What could this forthcoming Father’s day (Sunday 18th June people) have in common with dating? Well we’ve been doing a little research and the answer is quite a lot, actually!
Describe your current or ideal partner in few words. What is he like? Stable, reliable and responsible? Or witty, fun and adventurous? And what about your father? Same? Ring any bells? Well, it’s not so strange for women to choose and eventually marry a guy who might be a younger version of her own father. Eeeow, no way, really? Yup. Read up:
Setting a standard for love
Relationship therapist Dr Judith Wright says: ‘It’s called pre-sexual programming. As infants, we develop an unconscious schema of what love is, based on the way we are treated by our primary caregivers. Then as adults, we’re attracted to people who stimulate us in the same way.’
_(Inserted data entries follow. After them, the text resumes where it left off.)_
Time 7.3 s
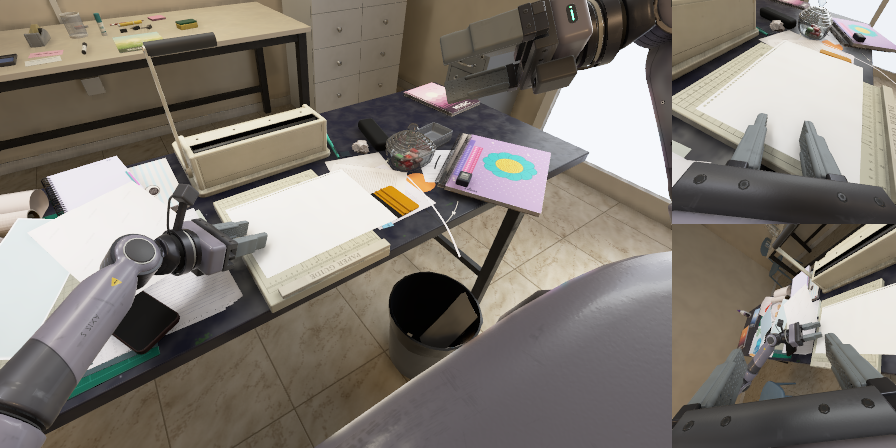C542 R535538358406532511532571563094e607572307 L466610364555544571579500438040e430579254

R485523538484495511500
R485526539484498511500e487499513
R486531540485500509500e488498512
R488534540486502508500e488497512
Share similar personal traits?
Another study – by Glenn Geher – reaffirms Dr Wright’s theory that women tend to choose a partner who is similar to her father. Glenn Geher conducted an experiment where he asked women to describe both their current boyfriends/husbands and also to give characteristics about their dads. He went as far as interviewing their fathers to form his objective opinion. He discovered that the subject’s partners and their fathers had so much in common, that it was impossible to call a mere coincidence.
The DailyMail went as far as suggested that our partners are not only similar to our fathers in character, but in looks too. To prove this, they conducted a survey, asking 400 women (from two-parent families, currently in relationships) about hair and eye colour of their father and partner. The results showed that women would more likely go for a partner with the same eye and hair colour as their fathers. So if your dad has blue eyes and blonde hair, maybe Brad Pitt is your destiny?
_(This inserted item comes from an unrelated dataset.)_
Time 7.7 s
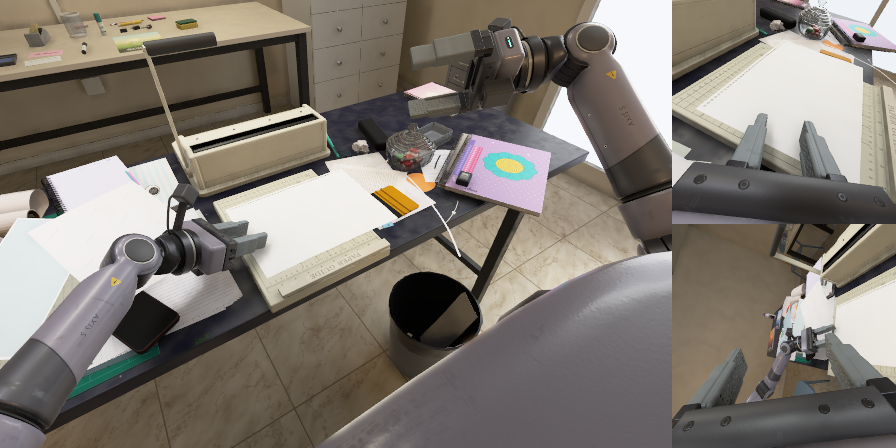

A 2008 study from the University of Pécs in Hungary found significant facial resemblance between women’s husbands and their fathers, specifically the resemblance in facial proportions – in the nose and eye area.
Good thing or freaky?
So its a proved phenomena that we date a guy who is somehow similar to our father. Is it really such a big thing? Well, obviously, if we had a great dad – caring, supportive and understanding we were set on a right course as it’s more likely that we will not be attracted to bad guys with bad habits. But what if our dad (no matter how much we love him and thank him for everything he’s done for us) was not the perfect dad? If you went through disappointment and broken promises as a child, you may never be satisfied in a relationship with a similar type of a person and you need to really identify the repeat pattern here.
Dr. Wright adds, ‘Ideally, your partner will be an improved, evolved version of your or father.’ She recommends making a list of all the characteristics your past partners have in common with your father. ‘Just recognising these triggers and becoming aware of what patterns of behaviour you’re at risk of falling into can help break negative cycles of behaviour.’
So, are you a daddy’s girl? What are your thoughts on the matter?